Stakeholders should familiarize themselves with the ANSI/ASQ  Z1.4-2008 standard for quality sampling because you would be required to follow it to determine when you can use inference and when you must open a case to sample the quality of the containment hierarchy supplied by the upstream trading partner.  This standard is available from the American Society of Quality.

The draft regulation assigns liability for errors to “all parties propagating or relying on inference”.  I think this is fair, since errors in inference will likely be the result of incorrect containment hierarchy generated by the manufacturer or the repackager, and it will be the wholesaler and/or chain or mail-order pharmacies who will select the option of making use of inference.  All of these parties accept the risks by choosing to enable or use inference.

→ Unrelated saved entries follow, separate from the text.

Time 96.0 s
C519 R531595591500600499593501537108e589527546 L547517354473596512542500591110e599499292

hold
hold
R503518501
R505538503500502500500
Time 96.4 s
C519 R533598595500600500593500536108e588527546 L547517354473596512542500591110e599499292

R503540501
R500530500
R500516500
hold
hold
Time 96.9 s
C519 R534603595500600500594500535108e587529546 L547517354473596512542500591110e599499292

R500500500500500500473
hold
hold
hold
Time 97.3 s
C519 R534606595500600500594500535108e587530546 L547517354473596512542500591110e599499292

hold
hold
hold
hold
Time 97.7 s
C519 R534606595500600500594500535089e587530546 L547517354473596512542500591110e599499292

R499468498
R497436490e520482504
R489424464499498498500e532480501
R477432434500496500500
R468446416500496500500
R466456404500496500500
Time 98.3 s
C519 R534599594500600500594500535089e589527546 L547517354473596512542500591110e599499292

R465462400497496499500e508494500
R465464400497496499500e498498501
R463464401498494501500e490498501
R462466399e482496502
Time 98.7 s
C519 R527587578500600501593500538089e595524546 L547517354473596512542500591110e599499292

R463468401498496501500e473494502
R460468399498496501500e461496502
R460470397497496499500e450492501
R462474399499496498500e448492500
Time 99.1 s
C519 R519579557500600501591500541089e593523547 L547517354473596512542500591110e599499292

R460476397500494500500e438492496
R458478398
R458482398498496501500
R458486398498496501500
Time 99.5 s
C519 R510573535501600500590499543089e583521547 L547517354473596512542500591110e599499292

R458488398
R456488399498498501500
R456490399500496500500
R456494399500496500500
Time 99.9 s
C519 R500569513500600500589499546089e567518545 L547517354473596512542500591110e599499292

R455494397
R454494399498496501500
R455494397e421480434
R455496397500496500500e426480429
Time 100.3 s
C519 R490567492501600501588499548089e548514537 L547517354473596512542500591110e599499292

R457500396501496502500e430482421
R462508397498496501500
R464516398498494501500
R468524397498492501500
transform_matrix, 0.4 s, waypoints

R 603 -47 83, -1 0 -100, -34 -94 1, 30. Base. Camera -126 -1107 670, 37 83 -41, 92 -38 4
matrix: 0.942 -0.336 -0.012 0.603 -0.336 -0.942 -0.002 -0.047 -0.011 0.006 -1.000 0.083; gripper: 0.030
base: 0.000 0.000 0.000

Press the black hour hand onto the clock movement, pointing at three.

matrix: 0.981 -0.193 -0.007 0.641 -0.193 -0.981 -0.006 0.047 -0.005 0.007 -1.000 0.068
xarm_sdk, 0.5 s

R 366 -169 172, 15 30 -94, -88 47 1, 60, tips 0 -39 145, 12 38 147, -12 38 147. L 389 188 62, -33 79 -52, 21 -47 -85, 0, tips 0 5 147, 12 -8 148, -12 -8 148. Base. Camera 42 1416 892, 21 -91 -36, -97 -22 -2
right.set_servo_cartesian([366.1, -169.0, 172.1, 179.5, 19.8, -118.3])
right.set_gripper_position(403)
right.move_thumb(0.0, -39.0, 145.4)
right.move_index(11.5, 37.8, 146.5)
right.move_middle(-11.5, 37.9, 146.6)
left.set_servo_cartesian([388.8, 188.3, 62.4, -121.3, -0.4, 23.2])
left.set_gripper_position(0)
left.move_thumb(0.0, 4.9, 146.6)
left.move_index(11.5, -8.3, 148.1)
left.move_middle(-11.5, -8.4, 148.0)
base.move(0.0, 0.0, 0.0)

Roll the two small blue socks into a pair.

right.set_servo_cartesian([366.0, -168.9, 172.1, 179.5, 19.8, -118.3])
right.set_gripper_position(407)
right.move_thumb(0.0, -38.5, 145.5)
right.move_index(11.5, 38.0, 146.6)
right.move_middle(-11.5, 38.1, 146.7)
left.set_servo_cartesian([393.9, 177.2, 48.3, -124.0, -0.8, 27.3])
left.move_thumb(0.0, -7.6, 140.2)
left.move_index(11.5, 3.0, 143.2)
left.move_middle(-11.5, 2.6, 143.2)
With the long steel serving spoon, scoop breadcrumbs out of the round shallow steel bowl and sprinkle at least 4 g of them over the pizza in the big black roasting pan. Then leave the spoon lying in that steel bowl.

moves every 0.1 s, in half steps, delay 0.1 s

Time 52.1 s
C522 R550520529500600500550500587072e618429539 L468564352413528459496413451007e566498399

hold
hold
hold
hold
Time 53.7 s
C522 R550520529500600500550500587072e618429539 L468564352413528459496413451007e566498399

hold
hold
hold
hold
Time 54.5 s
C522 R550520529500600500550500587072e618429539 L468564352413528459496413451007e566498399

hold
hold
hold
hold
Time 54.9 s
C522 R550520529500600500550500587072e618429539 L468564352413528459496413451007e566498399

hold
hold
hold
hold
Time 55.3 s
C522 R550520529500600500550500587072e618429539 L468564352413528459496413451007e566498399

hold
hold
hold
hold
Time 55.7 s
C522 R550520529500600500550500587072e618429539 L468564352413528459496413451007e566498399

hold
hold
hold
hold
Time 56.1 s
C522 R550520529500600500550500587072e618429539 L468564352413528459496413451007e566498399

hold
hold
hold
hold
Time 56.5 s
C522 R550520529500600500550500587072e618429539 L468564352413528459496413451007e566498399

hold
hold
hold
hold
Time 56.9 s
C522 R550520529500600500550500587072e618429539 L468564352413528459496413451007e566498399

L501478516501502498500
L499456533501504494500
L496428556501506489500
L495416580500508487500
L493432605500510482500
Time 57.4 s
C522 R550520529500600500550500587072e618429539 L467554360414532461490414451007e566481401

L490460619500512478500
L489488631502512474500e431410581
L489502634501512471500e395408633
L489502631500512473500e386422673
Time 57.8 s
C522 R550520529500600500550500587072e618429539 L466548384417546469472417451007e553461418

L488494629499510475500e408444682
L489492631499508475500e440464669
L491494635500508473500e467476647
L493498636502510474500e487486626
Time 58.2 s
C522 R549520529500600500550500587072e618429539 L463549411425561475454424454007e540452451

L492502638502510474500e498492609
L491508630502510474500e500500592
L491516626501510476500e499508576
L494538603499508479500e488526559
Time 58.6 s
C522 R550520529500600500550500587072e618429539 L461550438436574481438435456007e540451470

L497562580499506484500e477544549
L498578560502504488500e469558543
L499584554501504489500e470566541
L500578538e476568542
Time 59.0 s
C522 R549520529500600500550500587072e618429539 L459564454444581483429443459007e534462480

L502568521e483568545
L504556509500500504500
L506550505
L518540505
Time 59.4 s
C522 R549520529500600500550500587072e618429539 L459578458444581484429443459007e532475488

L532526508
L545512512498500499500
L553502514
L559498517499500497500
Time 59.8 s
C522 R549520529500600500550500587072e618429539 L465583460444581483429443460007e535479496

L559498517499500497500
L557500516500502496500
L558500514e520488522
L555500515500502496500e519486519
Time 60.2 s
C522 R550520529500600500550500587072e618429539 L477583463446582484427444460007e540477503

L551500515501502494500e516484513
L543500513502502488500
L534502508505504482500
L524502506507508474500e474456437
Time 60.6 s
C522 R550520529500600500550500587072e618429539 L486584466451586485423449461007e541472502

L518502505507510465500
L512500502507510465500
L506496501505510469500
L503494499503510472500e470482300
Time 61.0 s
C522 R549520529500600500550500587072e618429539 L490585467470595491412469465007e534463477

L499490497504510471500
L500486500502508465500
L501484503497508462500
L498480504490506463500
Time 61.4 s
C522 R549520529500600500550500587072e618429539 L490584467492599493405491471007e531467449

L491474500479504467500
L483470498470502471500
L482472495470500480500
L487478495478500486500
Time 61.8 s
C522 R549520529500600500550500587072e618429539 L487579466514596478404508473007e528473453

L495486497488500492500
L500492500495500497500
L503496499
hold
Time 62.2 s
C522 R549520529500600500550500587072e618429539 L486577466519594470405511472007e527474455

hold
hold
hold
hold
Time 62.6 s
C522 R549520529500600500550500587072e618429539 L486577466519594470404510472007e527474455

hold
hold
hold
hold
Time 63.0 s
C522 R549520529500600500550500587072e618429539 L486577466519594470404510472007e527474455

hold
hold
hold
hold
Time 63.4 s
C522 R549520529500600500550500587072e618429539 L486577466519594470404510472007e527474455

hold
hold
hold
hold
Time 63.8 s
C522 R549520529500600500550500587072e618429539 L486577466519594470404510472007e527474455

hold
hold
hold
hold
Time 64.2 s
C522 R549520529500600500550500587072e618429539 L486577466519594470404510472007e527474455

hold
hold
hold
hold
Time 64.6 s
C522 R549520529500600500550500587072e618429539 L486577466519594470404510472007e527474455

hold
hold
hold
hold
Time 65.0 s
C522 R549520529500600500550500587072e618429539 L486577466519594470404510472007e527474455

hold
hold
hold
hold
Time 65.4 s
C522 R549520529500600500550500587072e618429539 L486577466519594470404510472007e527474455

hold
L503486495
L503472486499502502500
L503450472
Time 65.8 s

The regulation also requires the development and keeping of

“mutually-executed standard operating procedures (SOPs) that define, at minimum, the requirements to gain and maintain ‘trusted trading partner’ status, the circumstances under which an inference will be deployed, the limitations on that deployment, the sampling plan for sampling sealed, homogenous cases for continued compliance, and the means and time limits for remediation of any data or product discrepancies discovered, and where the source and recipient have a written agreement in place specifying the means and time limits of remediation of, and the apportionment of liability for, any discrepancies discovered in either the electronic pedigree data or the drug products received, either or both of which shall be made immediately available for inspection by an authorized officer of the law or by an authorized representative of the board, upon request;”

The draft regulation defines “trusted trading partner” status in detail.

The widespread use of inference will be critically important to the continuing operation of the pharmaceutical supply chain in California.  Without it, supply chain efficiencies will be lost, costs will rise significantly and  new types of errors will be introduced.  Getting this regulation right is the first step.  For that reason, it warrants careful attention and response to the Board.